My Lords, the Minister suggests that the Government were panicking. Does he agree that panic in a laboratory or when one is dealing with tests of this kind is not satisfactory? Is not one of the problems that it is clear that Randox’s methods were not satisfactory and would not stand up to absolutely accurate testing? Is it not the case that the Government still cannot tell us what percentage of its PCR tests were inaccurate or in some ways contaminated?
I used the word panic because I think everyone was panicking. People just did not understand what was going on. They did not understand the pace of coronavirus; they did not even understand the disease itself and the transmission of it. I was reading over the weekend a couple of books on the history of the virus so far, where it broke out and what people thought it was originally, and some of the reassessments of historical epidemiology. Clearly, we needed testing performance. Randox was the only company at that time, in March 2020, that was able to provide that capacity at the scale needed. As I said earlier, where we identified problems, we made Randox aware of them and it supplied new kit.

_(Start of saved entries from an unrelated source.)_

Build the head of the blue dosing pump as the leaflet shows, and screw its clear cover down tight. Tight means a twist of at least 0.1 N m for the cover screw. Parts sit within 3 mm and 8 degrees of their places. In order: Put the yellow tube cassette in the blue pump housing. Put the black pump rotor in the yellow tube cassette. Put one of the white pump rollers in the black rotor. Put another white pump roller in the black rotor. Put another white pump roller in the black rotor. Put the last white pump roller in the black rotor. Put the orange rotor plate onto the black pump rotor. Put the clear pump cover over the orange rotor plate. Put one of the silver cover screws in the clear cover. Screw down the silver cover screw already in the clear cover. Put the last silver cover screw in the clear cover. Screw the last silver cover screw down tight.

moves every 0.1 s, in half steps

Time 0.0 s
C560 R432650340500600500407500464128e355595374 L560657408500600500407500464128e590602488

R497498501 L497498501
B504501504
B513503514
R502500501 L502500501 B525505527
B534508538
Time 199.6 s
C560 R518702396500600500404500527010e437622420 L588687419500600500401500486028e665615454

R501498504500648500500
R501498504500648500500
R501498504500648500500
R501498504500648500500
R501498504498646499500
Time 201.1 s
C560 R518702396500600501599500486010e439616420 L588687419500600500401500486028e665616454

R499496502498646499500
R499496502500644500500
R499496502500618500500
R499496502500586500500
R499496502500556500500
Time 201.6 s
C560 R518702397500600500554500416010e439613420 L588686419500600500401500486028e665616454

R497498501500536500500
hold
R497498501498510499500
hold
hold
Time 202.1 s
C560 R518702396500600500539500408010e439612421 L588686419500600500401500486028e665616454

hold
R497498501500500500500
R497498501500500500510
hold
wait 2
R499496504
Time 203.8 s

My Lords, the Government held a full-scale exercise in 2016 based on pandemic flu, Operation Cygnus. Anybody who reads the report of that exercise today can see that there was a looming problem with PPE. Between 2016 and 2020, the Government did nothing about that identified problem, so that, when 2020 came, we domestically produced only 1% of the PPE that was required in the NHS. Why was so little done to be ready for something that had been predicted in advance?
The noble Lord makes a point about predicting it in advance, but it is very easy to say that with hindsight. Let us look at a number of different countries and the WHO: some people argue that the WHO and Public Health England had only one job, and they were not prepared for it. Clearly, people were caught unawares; we were not the only country to be caught unawares.
There were countries all around the world which were not prepared. That is why everyone scrambled on to the international market; it is why prices were paid at the time that, with hindsight, would not be paid nowadays. It is important to remember where we were at that stage, what we were trying to get hold of, the world market and our understanding of the virus, and at a time when there was no vaccine.